The online gambling sector in the UK is under intense scrutiny. The UK Gambling Commission (UKGC) recently conducted a first phase of financial tests to assess the risks associated with online gamblers. This initiative aims to strengthen consumer protection and ensure responsible gambling. But what do these tests reveal and what are the next steps?
An initial evaluation phase
Between October 2024 and January 2025, the UKGC worked with three credit agencies to analyse players’ financial data. More than 530,000 assessments were carried out on around 300,000 accounts.
The aim was to test the ability of these agencies to provide accurate information to identify players in a precarious financial situation. However, the Commission points out that these tests are only a first step and that they will serve as a basis for refining the analysis methods in subsequent phases.

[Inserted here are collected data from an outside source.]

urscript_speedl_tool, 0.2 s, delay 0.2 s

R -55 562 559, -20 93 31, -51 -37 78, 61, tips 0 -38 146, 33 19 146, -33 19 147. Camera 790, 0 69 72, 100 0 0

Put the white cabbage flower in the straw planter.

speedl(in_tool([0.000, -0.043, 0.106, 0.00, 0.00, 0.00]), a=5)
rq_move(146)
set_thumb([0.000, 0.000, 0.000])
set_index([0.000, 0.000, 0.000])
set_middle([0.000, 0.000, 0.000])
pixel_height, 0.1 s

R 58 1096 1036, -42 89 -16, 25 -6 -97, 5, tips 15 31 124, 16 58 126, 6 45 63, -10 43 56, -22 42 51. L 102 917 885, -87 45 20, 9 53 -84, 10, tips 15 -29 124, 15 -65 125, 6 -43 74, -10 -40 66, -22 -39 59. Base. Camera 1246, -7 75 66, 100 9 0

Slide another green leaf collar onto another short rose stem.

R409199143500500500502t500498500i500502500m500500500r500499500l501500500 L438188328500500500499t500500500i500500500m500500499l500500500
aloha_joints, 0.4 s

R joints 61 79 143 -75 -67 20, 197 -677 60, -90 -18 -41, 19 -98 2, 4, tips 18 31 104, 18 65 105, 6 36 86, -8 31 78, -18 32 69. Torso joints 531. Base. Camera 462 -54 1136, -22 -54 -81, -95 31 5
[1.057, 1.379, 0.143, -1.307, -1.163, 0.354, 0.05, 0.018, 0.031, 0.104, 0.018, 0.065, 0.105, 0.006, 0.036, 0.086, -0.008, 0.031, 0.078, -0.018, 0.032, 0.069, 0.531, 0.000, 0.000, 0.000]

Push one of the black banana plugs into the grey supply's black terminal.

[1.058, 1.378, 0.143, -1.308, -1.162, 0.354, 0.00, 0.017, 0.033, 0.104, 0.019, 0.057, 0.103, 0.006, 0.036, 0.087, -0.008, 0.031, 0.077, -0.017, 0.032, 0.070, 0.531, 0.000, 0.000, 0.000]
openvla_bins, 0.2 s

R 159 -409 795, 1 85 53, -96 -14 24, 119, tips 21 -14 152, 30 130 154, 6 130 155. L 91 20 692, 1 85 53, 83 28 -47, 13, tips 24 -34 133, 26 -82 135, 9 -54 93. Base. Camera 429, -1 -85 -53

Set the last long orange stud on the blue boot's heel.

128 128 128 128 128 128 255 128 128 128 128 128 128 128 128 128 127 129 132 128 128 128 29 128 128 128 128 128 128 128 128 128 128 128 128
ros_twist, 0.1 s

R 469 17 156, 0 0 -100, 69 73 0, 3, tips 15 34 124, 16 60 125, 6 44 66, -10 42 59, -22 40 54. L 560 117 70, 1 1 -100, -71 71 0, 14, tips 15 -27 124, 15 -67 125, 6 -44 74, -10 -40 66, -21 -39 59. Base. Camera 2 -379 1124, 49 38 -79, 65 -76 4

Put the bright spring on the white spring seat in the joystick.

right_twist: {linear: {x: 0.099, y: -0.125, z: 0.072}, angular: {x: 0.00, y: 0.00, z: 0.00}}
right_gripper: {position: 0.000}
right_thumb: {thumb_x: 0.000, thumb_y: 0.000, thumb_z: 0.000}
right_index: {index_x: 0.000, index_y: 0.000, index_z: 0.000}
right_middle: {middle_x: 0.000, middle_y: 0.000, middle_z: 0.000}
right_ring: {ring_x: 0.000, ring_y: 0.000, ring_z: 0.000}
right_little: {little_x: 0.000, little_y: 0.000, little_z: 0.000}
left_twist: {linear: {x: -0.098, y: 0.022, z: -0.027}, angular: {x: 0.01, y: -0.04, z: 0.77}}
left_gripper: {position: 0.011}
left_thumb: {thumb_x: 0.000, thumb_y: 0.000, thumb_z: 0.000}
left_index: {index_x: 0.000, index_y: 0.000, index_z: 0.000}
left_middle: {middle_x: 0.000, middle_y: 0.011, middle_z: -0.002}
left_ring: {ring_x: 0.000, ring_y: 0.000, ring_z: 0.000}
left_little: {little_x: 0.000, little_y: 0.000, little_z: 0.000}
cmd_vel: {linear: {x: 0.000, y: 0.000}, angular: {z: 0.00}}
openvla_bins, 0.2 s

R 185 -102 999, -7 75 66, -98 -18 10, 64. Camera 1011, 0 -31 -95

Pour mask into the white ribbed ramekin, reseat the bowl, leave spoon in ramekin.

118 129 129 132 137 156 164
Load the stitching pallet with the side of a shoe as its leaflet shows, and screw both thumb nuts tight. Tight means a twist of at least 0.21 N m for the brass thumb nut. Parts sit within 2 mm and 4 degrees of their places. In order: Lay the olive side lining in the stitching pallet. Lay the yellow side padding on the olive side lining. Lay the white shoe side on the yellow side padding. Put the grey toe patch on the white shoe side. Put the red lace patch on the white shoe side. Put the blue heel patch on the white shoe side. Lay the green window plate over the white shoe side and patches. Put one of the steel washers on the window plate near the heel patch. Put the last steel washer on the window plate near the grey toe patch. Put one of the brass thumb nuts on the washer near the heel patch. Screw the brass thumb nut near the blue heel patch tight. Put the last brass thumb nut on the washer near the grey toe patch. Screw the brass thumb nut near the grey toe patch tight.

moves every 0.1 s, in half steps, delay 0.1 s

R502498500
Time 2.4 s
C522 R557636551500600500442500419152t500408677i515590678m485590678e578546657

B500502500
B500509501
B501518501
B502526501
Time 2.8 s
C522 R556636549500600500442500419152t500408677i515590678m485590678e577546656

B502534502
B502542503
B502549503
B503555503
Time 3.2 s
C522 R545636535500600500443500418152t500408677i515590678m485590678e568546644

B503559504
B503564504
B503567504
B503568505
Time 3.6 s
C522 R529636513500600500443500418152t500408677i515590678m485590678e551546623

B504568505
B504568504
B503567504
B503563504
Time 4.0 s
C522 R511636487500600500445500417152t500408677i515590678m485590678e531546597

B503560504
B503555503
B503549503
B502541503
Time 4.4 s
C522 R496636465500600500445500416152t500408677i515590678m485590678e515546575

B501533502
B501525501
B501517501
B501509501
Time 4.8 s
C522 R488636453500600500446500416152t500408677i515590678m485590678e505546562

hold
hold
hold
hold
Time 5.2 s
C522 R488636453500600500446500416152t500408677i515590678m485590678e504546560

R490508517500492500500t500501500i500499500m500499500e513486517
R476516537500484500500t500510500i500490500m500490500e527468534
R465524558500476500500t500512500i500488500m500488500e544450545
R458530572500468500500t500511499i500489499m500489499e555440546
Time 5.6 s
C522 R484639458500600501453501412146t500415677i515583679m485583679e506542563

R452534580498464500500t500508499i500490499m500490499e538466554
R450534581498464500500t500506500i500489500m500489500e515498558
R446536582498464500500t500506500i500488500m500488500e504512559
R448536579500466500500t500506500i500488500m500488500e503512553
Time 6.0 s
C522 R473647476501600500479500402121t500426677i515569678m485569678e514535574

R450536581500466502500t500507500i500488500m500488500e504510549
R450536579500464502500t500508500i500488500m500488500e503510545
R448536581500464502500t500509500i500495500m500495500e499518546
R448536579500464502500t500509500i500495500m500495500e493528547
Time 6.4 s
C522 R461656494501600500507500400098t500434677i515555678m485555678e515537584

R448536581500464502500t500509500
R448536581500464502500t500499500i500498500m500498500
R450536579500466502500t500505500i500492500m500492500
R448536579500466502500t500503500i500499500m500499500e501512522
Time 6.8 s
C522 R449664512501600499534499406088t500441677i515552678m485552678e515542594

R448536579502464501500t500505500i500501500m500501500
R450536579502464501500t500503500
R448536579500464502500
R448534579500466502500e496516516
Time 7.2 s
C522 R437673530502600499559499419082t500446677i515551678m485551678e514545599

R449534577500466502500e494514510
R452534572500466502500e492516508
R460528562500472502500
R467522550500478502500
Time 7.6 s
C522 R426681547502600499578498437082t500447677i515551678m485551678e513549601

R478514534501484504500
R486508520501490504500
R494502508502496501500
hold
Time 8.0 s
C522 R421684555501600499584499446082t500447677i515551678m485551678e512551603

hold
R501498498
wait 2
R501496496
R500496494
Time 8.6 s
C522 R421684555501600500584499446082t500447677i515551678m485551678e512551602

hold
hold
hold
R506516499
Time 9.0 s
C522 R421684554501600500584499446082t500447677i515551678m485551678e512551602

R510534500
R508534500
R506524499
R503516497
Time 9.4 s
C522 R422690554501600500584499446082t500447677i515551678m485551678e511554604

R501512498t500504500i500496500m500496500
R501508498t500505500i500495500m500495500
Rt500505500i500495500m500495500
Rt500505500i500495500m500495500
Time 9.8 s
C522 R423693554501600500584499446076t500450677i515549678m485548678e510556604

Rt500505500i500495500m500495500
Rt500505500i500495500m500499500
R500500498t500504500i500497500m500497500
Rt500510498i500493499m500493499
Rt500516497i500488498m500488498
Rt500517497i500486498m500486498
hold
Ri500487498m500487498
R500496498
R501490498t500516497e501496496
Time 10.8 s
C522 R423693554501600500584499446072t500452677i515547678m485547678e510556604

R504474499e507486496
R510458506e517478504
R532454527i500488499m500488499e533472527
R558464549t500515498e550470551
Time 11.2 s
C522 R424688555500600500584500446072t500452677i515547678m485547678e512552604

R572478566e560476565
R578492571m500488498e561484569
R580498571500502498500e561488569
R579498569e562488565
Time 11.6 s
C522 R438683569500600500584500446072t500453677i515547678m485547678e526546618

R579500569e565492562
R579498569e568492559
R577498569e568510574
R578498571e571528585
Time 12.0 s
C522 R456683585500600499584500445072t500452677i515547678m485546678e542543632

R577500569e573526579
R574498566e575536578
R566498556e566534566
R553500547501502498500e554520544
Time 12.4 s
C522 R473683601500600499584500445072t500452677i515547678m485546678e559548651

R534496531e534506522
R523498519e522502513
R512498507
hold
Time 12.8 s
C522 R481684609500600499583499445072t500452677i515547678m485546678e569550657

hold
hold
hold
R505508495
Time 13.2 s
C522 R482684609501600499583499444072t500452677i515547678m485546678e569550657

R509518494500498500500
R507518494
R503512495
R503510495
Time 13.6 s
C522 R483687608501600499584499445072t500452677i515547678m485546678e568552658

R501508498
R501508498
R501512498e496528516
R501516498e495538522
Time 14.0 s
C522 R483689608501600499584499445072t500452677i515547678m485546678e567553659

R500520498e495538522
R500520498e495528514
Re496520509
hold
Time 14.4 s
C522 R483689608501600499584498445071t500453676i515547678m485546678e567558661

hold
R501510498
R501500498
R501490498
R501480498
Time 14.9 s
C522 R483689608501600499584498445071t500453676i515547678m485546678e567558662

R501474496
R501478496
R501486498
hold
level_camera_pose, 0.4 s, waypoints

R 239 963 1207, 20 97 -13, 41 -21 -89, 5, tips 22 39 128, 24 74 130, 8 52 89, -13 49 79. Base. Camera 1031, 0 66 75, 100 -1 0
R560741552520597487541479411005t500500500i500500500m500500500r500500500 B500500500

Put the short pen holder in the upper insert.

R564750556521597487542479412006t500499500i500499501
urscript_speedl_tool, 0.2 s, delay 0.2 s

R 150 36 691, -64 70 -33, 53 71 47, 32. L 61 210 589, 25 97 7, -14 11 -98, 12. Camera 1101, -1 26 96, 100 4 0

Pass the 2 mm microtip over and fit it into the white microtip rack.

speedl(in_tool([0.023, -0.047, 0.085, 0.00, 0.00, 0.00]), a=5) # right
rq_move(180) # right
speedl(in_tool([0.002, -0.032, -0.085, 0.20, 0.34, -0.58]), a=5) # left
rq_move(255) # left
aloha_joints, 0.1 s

Initial results and challenges identified
Initial results indicate that credit agencies can provide relevant data for assessing players’ financial risks. However, several challenges have emerged:
- Accuracy of the data: some assessments have shown inconsistencies that require an improvement in the analysis criteria.
- Identifying risky behaviour: tests are not yet sufficient to detect all gamblers in difficulty.
In view of these findings, the UKGC plans to adjust its methods before moving on to the next phase of testing.
What are the next steps?
The UKGC has announced that this first phase will serve as a basis for developing new approaches. Further tests will be carried out using refined criteria to improve risk detection.
The second phase of testing goes beyond static player analysis and focuses on two key aspects:
- Testing the speed of financial assessments
- This phase aims to determine whether credit agencies can provide real-time assessments, enabling immediate detection of players at risk.
- The aim is to integrate these analyses directly into gaming transactions without slowing down the user experience.
- Combining these checks with other protection measures
- The UKGC would like to see how these financial analyses can be integrated into the protection systems already in place at gaming operators.
- This could include automatic alerts, temporary gaming restrictions or interventions tailored to the risks detected.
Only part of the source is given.